What you are doing is comparing the perfect coder with LLM's in their infancy and then conclude that the former makes less mistakes, I'm not sure why I have to point out that that is an unfair comparison.
I can make the same broken comparison about AI generating images. Will a Picasso produce beter art? Of course, for the time being, but the AI generates in seconds what we humans do in hours or days. And for a very wide base of what we do, the AI is already sufficient in its job even though the technology is young.
I'm sure you'll agree that everywhere a form of AI has been implemented, from playing chess, go and StarCraft, to medical imaging, folding proteins.. whatever, it quickly surpassed the quality of its human counterpart. Compared to those examples, generating code is a relatively easy task. And yes I understand that those use different "AI" than LLM's.
The study shows that your claim about productivity is false, now you're moving the goalposts. You've made a lot of claims, but it all stems from a narrow distaste in how LLM's function and you haven't backed anything up.
Code and "defining what you want" are exactly identical. Natural language is not capable of doing so.
LLMs aren't "in their infancy". They're tapped out.
You can't decouple quality and productivity, because code that isn't of sufficient quality is not useful, and the debt of bad code costs many, many more times more work than doing code correctly. Low quality code isn't "doing the job".
No, you define what you want in project planning and briefs, coding is the interpretation of your definition.

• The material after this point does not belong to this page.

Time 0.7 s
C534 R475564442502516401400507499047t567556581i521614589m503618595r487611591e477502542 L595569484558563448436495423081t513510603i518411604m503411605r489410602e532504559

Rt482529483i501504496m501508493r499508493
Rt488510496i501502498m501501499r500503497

It is quickly becoming far easier and definitely faster for a machine to interpret what we define than for us to translate our definition into what a machine can interpret.

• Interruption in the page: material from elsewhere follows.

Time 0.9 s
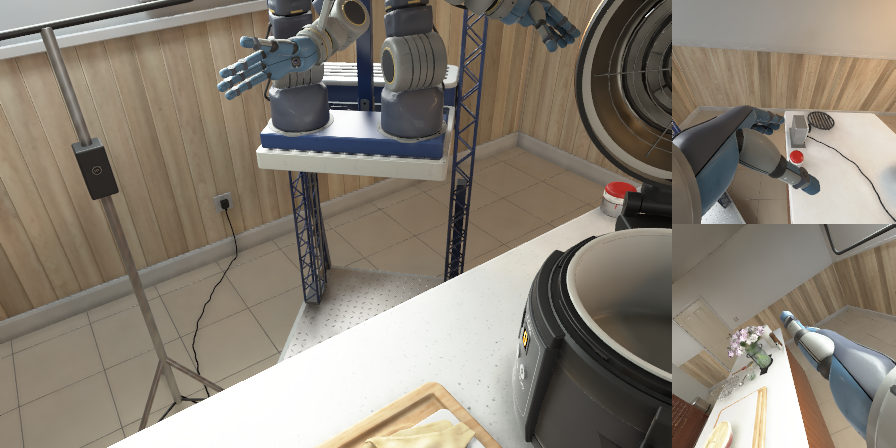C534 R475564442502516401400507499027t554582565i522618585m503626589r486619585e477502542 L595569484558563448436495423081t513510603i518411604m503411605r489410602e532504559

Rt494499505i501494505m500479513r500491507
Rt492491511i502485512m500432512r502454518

And 64k oughta be enough for everyone.
You switch to LLM's at your convenience but you tripped over the term "AI". We've been over this a few times already and I hate repeating myself.
We can boil the issue down to a very simple question, do you think in time AI will play a significant role in how we generate code?

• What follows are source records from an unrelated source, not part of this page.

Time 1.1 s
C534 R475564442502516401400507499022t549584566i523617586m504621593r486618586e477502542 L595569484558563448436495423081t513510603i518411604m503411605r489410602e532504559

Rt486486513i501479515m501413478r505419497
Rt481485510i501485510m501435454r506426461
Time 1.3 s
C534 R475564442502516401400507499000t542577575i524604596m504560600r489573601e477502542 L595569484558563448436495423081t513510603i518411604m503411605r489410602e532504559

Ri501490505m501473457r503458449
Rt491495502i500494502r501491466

If the answer is no, then I'll see you in ten years, if the answer is yes, then you should admit that GitHub choosing that term is not out of place and it is only self evident that they use what is currently the best approach to produce code/assistance while putting it under the "AI" banner for their long term vision and because it wants and needs to ride the hype train.
All the arguments I hear are largely pedantry and contrarianism. You see this every time something new and exciting pops up, people will huff and puff about small issues while losing track of the larger picture. The way you choose your words makes it obvious that this is just another case of that. No nuance, no, just "this is trash", as if completely oblivious to the fact that in the time it took you to type those 3 words, a million people received an answer from an LLM that would otherwise take them 5 minutes to Google.
But you have no idea whether the code generated is of such low quality that it offsets the time it took to produce it. That is just another assertion. For someone who is so adamant about the precision of code, you sure do throw around a lot of unfounded beliefs.
Like this gem for instance. Not only do you build on the unfounded premise that AI generates bad code, it also assumes a coder does not. On top of that, how much bad code? How many more times? Shouldn't there be some quantification in all this rhetoric?